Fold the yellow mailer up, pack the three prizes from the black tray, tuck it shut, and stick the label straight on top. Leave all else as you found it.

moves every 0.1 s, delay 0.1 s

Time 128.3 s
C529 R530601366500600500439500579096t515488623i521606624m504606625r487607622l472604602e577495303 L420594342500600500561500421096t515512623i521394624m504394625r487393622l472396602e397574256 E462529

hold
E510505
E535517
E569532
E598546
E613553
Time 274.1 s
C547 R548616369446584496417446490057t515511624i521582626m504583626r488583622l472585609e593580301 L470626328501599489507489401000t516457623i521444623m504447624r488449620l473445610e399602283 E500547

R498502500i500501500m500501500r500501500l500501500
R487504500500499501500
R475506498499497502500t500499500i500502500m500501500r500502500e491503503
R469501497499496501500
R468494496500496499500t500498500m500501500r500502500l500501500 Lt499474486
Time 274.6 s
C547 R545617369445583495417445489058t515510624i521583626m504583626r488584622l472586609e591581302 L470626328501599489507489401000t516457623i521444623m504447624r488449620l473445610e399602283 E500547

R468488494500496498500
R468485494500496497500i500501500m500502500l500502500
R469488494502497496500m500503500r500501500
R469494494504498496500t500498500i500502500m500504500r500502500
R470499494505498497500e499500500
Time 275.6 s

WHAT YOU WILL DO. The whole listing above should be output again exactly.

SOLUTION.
Fold the yellow mailer up, pack the three prizes from the black tray, tuck it shut, and stick the label straight on top. Leave all else as you found it.

moves every 0.1 s, delay 0.1 s

Time 128.3 s
C529 R530601366500600500439500579096t515488623i521606624m504606625r487607622l472604602e577495303 L420594342500600500561500421096t515512623i521394624m504394625r487393622l472396602e397574256 E462529

hold
E510505
E535517
E569532
E598546
E613553
Time 274.1 s
C547 R548616369446584496417446490057t515511624i521582626m504583626r488583622l472585609e593580301 L470626328501599489507489401000t516457623i521444623m504447624r488449620l473445610e399602283 E500547

R498502500i500501500m500501500r500501500l500501500
R487504500500499501500
R475506498499497502500t500499500i500502500m500501500r500502500e491503503
R469501497499496501500
R468494496500496499500t500498500m500501500r500502500l500501500 Lt499474486
Time 274.6 s
C547 R545617369445583495417445489058t515510624i521583626m504583626r488584622l472586609e591581302 L470626328501599489507489401000t516457623i521444623m504447624r488449620l473445610e399602283 E500547

R468488494500496498500
R468485494500496497500i500501500m500502500l500502500
R469488494502497496500m500503500r500501500
R469494494504498496500t500498500i500502500m500504500r500502500
R470499494505498497500e499500500
Time 275.6 s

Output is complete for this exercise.